Our case study (Schulze voting) was chosen as it showcases how we can bridge a non-trivial gap between certificates and the winning conditions of the voting scheme under consideration. Despite the fact that the Schulze method is not used for elections to public office, we are convinced that the same programme can (and should!) be carried out for other preferential voting schemes.

As the precise notion of certificate depends on the exact description of the voting protocol, it is clear that this paper merely provides a case study. For other voting systems, in particular the notion of certificate needs to be adapted to in fact witness the correctness of the determination of winners. As a toy example, this has been carried out for first-past-the-post (plurality) voting and a simple version of single transferable vote [23]. The more realistic scenario of single transferable vote with fractional transfer values is being considered in [11] where real-word size case studies are being reported. Given that the nature of certificates is crucially dependent on the voting protocol under scrutiny, the complexity and size of certificates necessarily differs from case to case. While our general experience seems to indicate that computing certificates incurs little overhead, this remains to be investigated more formally.
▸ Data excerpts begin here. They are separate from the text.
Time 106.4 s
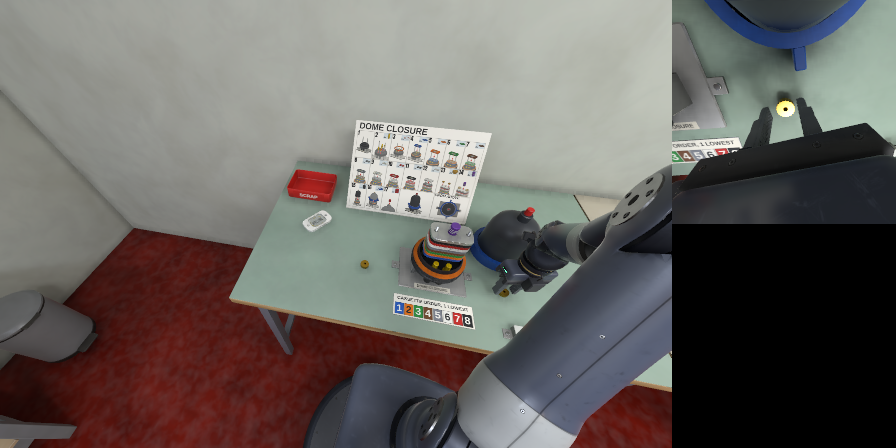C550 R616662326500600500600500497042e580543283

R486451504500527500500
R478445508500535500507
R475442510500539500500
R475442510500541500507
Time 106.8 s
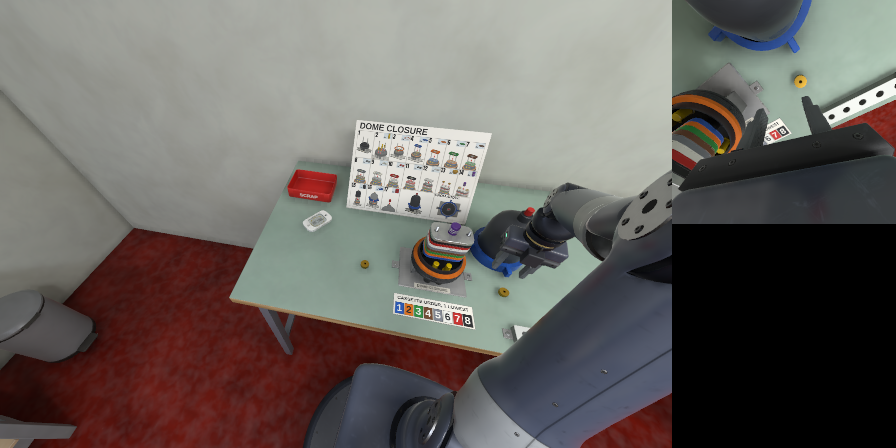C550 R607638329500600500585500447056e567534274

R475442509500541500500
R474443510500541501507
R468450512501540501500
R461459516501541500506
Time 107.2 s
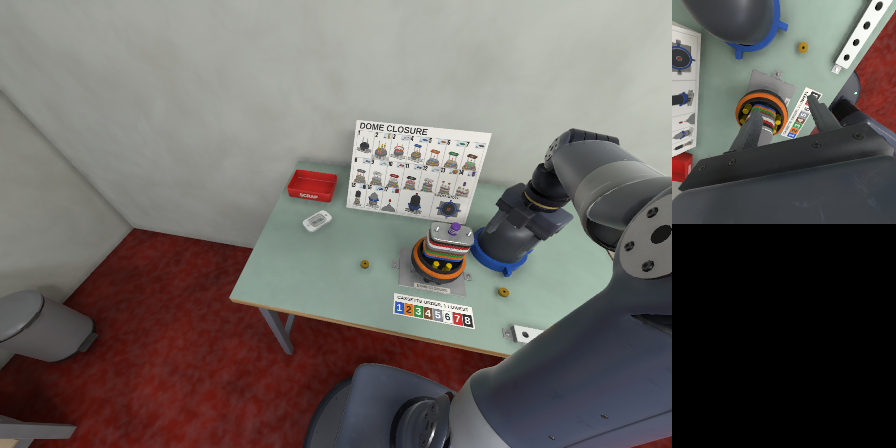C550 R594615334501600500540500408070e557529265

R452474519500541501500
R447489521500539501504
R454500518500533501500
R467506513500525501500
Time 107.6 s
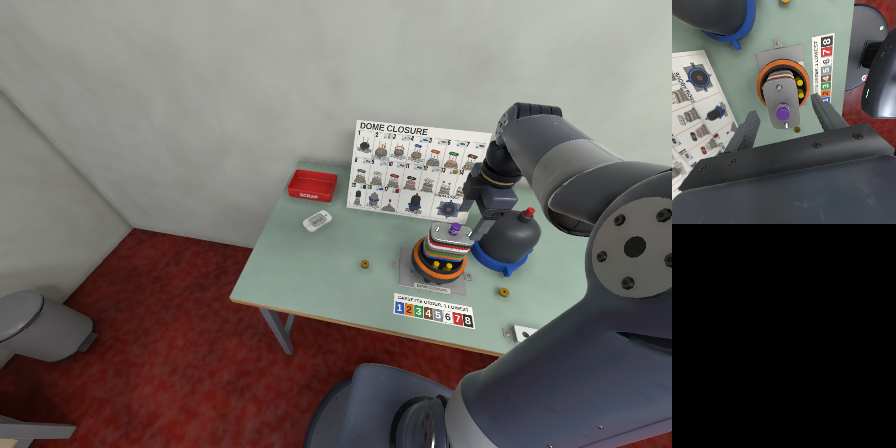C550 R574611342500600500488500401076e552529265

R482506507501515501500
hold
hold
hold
One aspect that we have not considered here is encryption of ballots to safe-guard voter privacy which can be incorporated using protocols such as shuffle-sum [4] and homomorphic encryption [28]. The key idea here is to formalise a given voting scheme based on encrypted ballots, and then to establish a homomorphic property: the decryption of the result obtained from encrypted ballots is the same as the result obtained from the decrypted ballots. We leave this to further work.